DT4 AI cost tracking

Is there a way to track AI usage from the DT4 side? (Requests, Input, Cached input, Output)

In my OpenAI account, I added $20 as a test, expecting that amount to last a couple of weeks because of careful low usage. I asked, I think, 2 questions and it drained the $20 in about 24 hours. I am trying to understand how the money was spent.

My organization is currently in Usage tier 1. The model that I have set is GPT 4.1 (nano). Auto usage. I am not using image generation, nor transcription.

From the OpenAI reports side it shows that there were 853 requests. Total use $19.46. (gpt-4o-2024-08-06, input $3.922 total.) (gpt-4o-2024-08-06, cached input $3.2 total.) (gpt-4o-2024-08-06, output $12.336 total.)

From the DT4 side I would like to keep track of when and where requests are being made. Is there any way that can I best achieve this?

At this burn rate I could easily be spending $200 per month and that is not realistic for my budget.

Settings > AI > Chat > Usage. Tokens per-model are listed there.
Also, ~/Library/Application Support/DEVONthink/Chat.log

What kind of questions and what was selected? For each model the used input/output tokens are shown in Settings > AI > Chat.

DEVONthink 4.0beta2 doesn’t even support GPT-4o anymore, do you use your API key anywhere else? Do you use chat actions/placeholders in smart rules or batch processing? Or features like Data > Tags > Add Chat Suggestions to Documents or Tools > Summarize Documents via Chat?
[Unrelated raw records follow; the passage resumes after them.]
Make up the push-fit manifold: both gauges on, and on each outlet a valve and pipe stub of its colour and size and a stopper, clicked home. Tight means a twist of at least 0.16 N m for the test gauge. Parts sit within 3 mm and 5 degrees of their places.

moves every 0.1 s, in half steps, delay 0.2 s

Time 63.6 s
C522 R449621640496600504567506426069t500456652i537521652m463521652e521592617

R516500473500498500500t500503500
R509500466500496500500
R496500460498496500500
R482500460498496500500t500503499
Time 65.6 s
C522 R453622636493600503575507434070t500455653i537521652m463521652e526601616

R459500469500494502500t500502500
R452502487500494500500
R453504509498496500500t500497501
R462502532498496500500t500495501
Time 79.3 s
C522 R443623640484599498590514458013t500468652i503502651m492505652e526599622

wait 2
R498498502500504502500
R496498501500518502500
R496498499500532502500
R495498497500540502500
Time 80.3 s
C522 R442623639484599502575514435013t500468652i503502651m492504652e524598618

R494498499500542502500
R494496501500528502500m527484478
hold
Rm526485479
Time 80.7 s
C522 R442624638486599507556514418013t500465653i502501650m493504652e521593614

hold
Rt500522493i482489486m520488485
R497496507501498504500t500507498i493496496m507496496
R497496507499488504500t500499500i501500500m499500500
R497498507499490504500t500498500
E.g. I perform many tests almost every day, some of them automated, others not. And the total costs for Anthropic, OpenAI, Mistral, Google, Perplexity & Replicate.com during the last two years didn’t exceed few hundred dollars or less than a ChatGPT subscription each month.
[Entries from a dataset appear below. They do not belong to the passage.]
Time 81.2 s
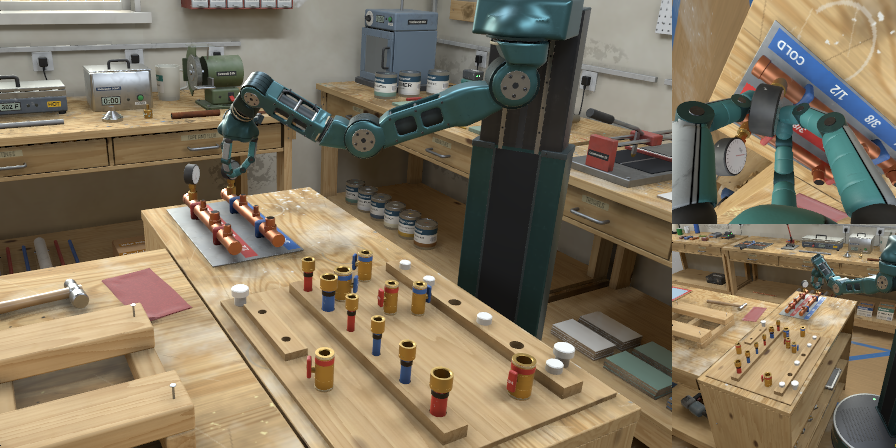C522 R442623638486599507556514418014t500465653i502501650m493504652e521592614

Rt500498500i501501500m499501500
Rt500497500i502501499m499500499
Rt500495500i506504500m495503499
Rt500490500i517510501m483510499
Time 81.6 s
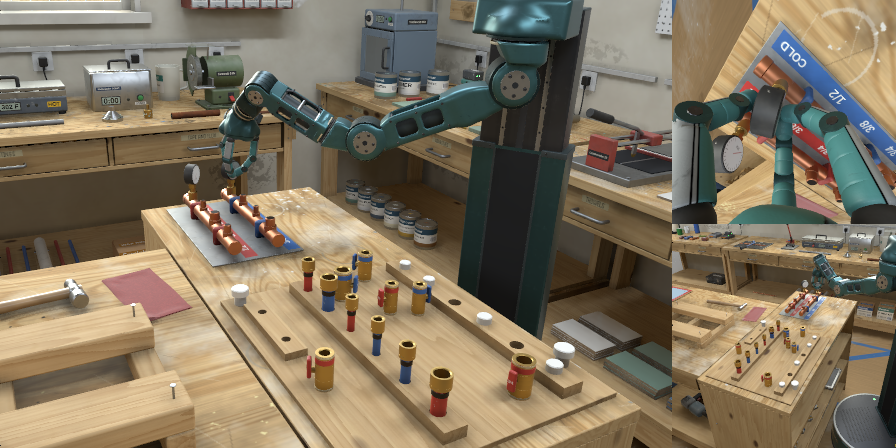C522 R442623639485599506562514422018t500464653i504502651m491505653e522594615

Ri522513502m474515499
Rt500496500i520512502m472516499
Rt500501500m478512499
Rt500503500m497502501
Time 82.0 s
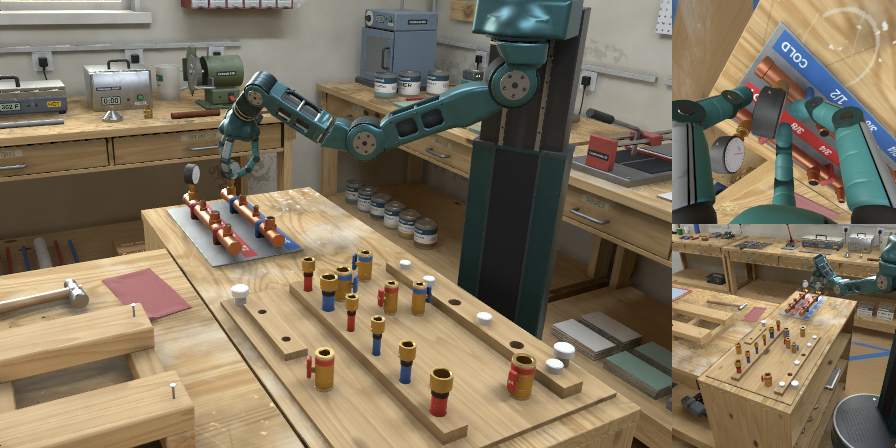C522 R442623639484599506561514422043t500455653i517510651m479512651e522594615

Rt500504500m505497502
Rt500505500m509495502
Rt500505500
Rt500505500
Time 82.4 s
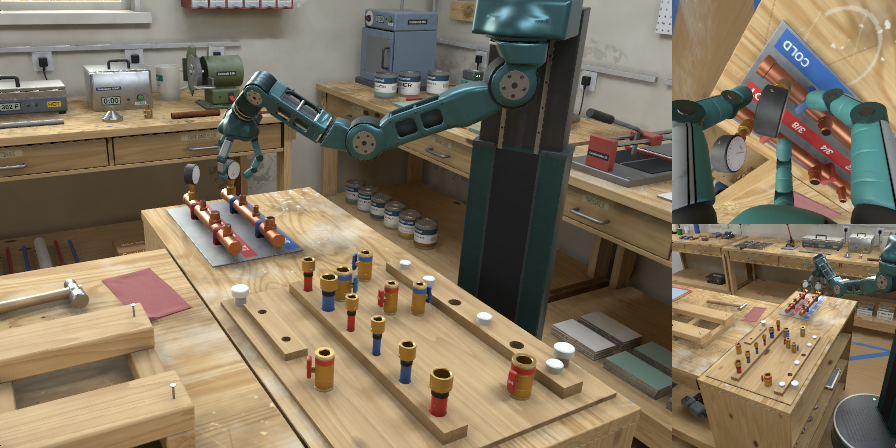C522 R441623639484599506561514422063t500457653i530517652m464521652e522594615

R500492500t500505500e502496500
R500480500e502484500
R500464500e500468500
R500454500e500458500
But the used documents are relatively small usually and I use the cheapest models for testing as the more expensive ones should be able to handle things if even the cheap models can do it. Ironically that’s not always the case…

Thanks. That Chat.log is amazing. I will use it to keep track AI data transactions.

You’re welcome :slight_smile:

  • I was using 4.0beta1. I tested during the days 04/09/25 to 04/11/25

  • No other app was connected to the API key

  • API key was used only in DT4

  • Did not use: *chat actions/placeholders in smart rules or batch processing? Or features like Data > Tags > Add Chat Suggestions to Documents

  • Sumarize Documents via Chat? I believe that I did (looking at the log, since it has been over a month since this initial test).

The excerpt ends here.